Long‐term photostability is critical for the commercialization of this photovoltaic technology50. To date, very few works studied the photostability of tandem OSCs. Considering the commonly used light‐emitting diode (LED) lamps fail to completely cover the infrared region of the absorption spectrum of the rear cell, a solar simulator with a metal halide lamp was used as the testing light source with illumination intensity equivalent to 1 sun. The illumination spectrum of the light source is included in Supplementary Fig. 16. Device photostability under continuous illumination for the tandem devices and single-junction devices is shown in Fig. 7b and the decay evolution of photovoltaics parameters of the three kinds of devices are shown in Supplementary Fig. 17. Encouragingly, the PTB7-Th:BTPV-4F:PC71BM device shows excellent stability with 91% PCE remaining after 500 h aging. This result indicates that introducing double bond into non-fullerene acceptors is an advantageous way of constructing stable-structured low bandgap molecules with good photostability. However, the front cell based on PM6:m-DTC-2F shows obvious burn-in from the beginning and PCE just remains 40% after 500 h aging. Interestingly, thanks to the excellent stability of rear sub-cell, the stability of total tandem OSC is much improved even with the relatively unstable front sub-cell and the T80 lifetime is over 200 h. The relatively weak light distribution would surely show lower decay rate of sub-cells, which causes the tandem devices to exhibit better overall light stability over single-junction sub-cells. It is reasonable to conclude that the tandem structure is superior in improving photostability of OSCs, and a more stable front cell materials in the future would lead to significantly more enhanced tandem OSCs stability.

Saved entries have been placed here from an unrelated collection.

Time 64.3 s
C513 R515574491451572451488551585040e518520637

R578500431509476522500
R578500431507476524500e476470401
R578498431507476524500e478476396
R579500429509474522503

In summary, we introduced one more double bond π-bridge into the A-DA’D-A structured non-fullerene acceptor Y6 and synthesized a new ultra-narrow bandgap acceptor BTPV-4F. BTPV-4F shows significantly redshifted absorption with an Egopt of 1.21 eV, because of its extended molecular conjugation length. The OSC based on PTB7-Th:BTPV-4F:PC71BM (1:1.5:0.15, w/w/w) demonstrated a record Jsc of 28.9 mA cm−2 and overall PCE of 13.4%, with a broad EQE response wavelength range from 300 to 1050 nm. BTPV-4F shows a high potential for application in a rear sub-cell of tandem OSCs. Then we synthesized a medium bandgap acceptor m-DTC-2F with a bandgap of 1.61 eV, and select PM6: m-DTC-2F as the front sub-cell active layer for well-matching absorption of the front and rear sub-cells to fabricate the tandem OSCs. Due to the efficient utilization of solar spectrum in the range of 300−1050 nm and the reduced energy losses of two sub-cells, high PCE of 16.4% is achieved for the tandem OSC, which is one new case among all the best-performing tandem PSCs to date. we believe that the PCE of tandem OSCs can surpass 18% if FF can be promoted to over 75% by optimizing front cell material systems. So, in the next step we should design high-performance front cell material systems with high FF (ca. 75%) in thick film device and low energy loss (ca. 0.55 eV). Furthermore, the BTPV-4F based OSC shows excellent photostability with 91% PCE remaining after 500 h aging. All of the results indicate that inserting the double bonds π-bridge into the A-DA’D-A organic semiconductor acceptors is a simple and effective way to construct NIR organic acceptors with high performance and stability.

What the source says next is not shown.